Privacy-preserving Speech Emotion Recognition through Semi-Supervised
Federated Learning
- URL: http://arxiv.org/abs/2202.02611v1
- Date: Sat, 5 Feb 2022 18:30:23 GMT
- Title: Privacy-preserving Speech Emotion Recognition through Semi-Supervised
Federated Learning
- Authors: Vasileios Tsouvalas, Tanir Ozcelebi, Nirvana Meratnia
- Abstract summary: Speech Emotion Recognition (SER) refers to the recognition of human emotions from natural speech.
Existing SER approaches are largely centralized, without considering users' privacy.
We present a privacy-preserving and data-efficient SER approach by utilizing the concept of Federated Learning.
- Score: 0.8508198765617195
- License: http://arxiv.org/licenses/nonexclusive-distrib/1.0/
- Abstract: Speech Emotion Recognition (SER) refers to the recognition of human emotions
from natural speech. If done accurately, it can offer a number of benefits in
building human-centered context-aware intelligent systems. Existing SER
approaches are largely centralized, without considering users' privacy.

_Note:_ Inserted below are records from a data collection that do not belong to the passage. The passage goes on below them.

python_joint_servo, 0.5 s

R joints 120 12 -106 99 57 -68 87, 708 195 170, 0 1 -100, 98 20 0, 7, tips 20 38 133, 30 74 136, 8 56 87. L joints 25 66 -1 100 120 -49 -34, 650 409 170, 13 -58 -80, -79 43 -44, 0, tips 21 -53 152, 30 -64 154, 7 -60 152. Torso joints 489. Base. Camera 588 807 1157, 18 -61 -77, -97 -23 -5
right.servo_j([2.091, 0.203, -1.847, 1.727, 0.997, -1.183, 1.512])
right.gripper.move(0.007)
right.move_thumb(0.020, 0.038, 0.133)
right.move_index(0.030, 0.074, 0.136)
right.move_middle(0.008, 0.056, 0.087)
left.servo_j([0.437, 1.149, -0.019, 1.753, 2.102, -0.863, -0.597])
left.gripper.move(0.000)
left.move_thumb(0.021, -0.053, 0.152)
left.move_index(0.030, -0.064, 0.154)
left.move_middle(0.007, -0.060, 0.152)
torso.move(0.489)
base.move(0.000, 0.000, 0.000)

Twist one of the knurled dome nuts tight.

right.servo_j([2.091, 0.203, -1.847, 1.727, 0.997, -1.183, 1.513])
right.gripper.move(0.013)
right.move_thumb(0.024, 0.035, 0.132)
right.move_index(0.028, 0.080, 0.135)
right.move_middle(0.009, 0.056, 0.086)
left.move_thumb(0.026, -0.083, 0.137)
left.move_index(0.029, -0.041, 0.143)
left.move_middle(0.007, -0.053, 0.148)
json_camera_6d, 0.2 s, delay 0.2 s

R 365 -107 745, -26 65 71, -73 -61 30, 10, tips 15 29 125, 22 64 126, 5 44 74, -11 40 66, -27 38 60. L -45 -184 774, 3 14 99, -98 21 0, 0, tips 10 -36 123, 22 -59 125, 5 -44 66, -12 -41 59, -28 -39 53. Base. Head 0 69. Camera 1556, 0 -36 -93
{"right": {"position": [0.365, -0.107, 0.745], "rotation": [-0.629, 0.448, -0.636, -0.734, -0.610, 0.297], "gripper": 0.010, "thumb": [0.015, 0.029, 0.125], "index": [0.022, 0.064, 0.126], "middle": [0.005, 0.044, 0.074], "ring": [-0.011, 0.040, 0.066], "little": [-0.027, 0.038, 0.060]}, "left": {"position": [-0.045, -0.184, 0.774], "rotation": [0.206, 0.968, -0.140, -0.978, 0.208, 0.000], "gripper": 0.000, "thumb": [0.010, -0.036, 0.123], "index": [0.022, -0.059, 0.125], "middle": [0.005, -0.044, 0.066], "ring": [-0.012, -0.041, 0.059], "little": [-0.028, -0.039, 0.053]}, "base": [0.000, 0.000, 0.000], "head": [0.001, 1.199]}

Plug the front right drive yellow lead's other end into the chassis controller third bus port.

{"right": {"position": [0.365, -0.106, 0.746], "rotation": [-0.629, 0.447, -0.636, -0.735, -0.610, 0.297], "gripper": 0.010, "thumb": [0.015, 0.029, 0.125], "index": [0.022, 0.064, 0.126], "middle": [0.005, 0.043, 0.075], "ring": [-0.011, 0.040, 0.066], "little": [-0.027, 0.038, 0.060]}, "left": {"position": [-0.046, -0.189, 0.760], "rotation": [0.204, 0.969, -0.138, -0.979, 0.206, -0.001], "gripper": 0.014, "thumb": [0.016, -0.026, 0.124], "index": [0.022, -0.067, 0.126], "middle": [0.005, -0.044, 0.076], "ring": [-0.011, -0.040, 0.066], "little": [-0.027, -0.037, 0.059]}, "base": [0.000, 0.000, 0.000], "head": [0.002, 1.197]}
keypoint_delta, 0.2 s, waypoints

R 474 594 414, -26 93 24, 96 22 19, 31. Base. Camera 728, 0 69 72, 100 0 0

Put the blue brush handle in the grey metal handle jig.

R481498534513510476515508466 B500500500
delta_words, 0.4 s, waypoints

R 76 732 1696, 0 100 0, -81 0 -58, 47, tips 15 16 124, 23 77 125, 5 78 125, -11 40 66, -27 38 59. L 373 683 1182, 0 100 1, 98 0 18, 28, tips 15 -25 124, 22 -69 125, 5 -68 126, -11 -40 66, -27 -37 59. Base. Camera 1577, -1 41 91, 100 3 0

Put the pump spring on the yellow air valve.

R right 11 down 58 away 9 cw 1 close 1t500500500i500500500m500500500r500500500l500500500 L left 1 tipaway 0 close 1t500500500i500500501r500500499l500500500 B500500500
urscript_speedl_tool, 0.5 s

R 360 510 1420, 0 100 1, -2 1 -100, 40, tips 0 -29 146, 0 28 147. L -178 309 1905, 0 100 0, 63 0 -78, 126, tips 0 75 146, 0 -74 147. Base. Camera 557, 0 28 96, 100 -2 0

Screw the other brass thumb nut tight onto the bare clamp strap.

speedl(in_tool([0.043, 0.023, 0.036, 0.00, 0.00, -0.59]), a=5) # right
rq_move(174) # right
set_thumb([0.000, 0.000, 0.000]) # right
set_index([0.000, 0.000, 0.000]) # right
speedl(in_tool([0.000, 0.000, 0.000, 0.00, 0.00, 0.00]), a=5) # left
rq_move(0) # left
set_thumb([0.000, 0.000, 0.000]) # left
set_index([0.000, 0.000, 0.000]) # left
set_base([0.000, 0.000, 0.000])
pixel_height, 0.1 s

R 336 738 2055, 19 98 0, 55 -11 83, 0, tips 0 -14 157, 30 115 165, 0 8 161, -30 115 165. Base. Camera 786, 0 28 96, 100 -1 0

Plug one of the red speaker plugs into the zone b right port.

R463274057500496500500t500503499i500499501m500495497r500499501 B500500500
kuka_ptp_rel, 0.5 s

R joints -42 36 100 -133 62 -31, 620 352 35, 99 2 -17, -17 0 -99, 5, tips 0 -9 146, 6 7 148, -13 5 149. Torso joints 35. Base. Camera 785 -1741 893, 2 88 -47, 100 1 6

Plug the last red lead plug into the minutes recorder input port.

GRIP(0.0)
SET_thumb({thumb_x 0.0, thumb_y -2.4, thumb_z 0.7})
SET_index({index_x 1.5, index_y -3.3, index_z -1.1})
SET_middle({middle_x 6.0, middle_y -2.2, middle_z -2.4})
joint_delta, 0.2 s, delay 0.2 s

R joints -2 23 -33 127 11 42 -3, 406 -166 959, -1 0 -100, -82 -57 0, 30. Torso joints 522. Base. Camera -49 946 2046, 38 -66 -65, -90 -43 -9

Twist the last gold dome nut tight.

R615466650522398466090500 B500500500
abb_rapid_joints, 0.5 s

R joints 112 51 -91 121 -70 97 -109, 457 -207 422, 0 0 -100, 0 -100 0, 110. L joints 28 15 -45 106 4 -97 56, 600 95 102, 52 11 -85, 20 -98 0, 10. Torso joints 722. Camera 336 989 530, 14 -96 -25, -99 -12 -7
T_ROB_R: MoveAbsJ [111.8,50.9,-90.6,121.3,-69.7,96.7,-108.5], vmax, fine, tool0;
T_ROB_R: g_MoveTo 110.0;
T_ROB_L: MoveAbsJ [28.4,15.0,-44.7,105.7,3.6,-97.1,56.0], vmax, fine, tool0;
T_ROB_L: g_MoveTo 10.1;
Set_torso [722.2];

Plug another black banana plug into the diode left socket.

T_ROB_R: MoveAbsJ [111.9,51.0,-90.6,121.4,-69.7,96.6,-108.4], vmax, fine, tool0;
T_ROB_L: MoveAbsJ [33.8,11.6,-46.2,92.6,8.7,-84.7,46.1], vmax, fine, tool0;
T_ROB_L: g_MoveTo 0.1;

Federated Learning (FL) is a distributed machine learning paradigm dealing with
decentralization of privacy-sensitive personal data. In this paper, we present
a privacy-preserving and data-efficient SER approach by utilizing the concept
of FL. To the best of our knowledge, this is the first federated SER approach,
which utilizes self-training learning in conjunction with federated learning to
exploit both labeled and unlabeled on-device data. Our experimental evaluations
on the IEMOCAP dataset shows that our federated approach can learn
generalizable SER models even under low availability of data labels and highly
non-i.i.d. distributions. We show that our approach with as few as 10% labeled
data, on average, can improve the recognition rate by 8.67% compared to the
fully-supervised federated counterparts.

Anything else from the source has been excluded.